I never thought I’d type those words, as I never thought I’d have anything to thank my dad for, apart from providing the sperm to give me life. My dad passed away 2 years ago today only just over a week after I grieved for another human, both deaths rocked my world. I didn’t have a great relationship with my father, in fact it was awful. But when he died, so sad and alone my heart broke a little. I no longer carry the pain and guilt I carried for years whilst he was living, I imagine him smiling and looking down on me, proud of what I’m doing and what I’m becoming.
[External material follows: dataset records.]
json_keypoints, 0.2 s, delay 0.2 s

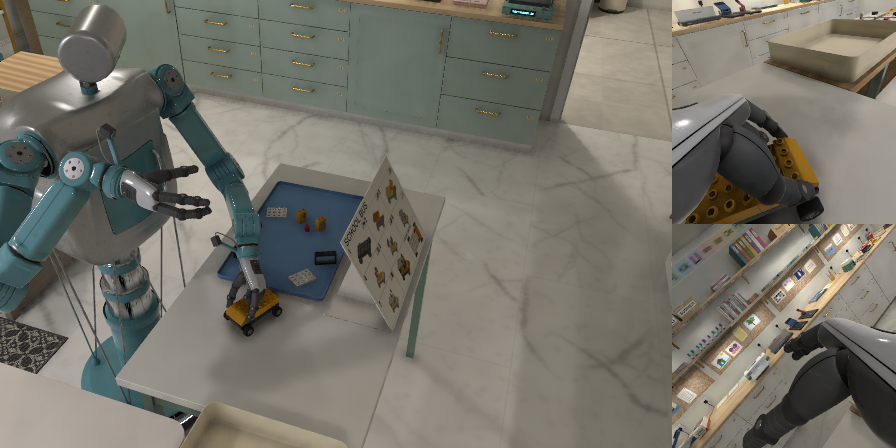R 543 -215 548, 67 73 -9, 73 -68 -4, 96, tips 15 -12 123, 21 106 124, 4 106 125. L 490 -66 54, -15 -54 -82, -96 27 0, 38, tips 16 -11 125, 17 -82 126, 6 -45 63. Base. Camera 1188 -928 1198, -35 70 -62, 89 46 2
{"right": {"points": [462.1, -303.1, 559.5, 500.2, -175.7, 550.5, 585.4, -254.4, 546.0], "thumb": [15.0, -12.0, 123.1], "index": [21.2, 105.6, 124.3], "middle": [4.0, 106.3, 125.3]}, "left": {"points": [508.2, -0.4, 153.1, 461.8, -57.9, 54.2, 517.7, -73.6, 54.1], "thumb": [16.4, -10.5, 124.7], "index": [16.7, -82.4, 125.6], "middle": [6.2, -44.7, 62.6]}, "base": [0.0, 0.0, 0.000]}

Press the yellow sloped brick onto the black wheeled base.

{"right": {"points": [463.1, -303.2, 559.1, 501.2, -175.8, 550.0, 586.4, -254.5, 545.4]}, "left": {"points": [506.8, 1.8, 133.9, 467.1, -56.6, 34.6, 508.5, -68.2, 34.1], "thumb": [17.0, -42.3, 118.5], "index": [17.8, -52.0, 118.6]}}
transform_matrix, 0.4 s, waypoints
I could never be sure what he thought whilst he was alive, I don’t think he ever told me he loved me, he didn’t show affection, he lashed out in anger and life was lived through a drink fuelled haze. At times I worked hard to have a relationship with him, sometimes I just gave up and sometimes we just fought. It’s amazing how a veil lifts when a death occurs, I can now see my father in complete clarity. It’s not only his faults that I dwelled upon so much that are apparent but his many qualities too. I stood and spoke a eulogy at his funeral and the words were easy to write, they just flowed. I can only see now how similar I am to my dad. We shared the same passions I’m just so overwhelmingly sad we never really got to share them.
Through all the pain, my Dad’s death and the freedom it’s given me has enabled me to live the life I always wanted. I think perhaps the life he may have always wanted too if he’d had the confidence to pursue it. Each day of my adventure I imagine him there, never angry anymore but completely at peace, encouraging me every step of the way. Thank you Dad, RIP.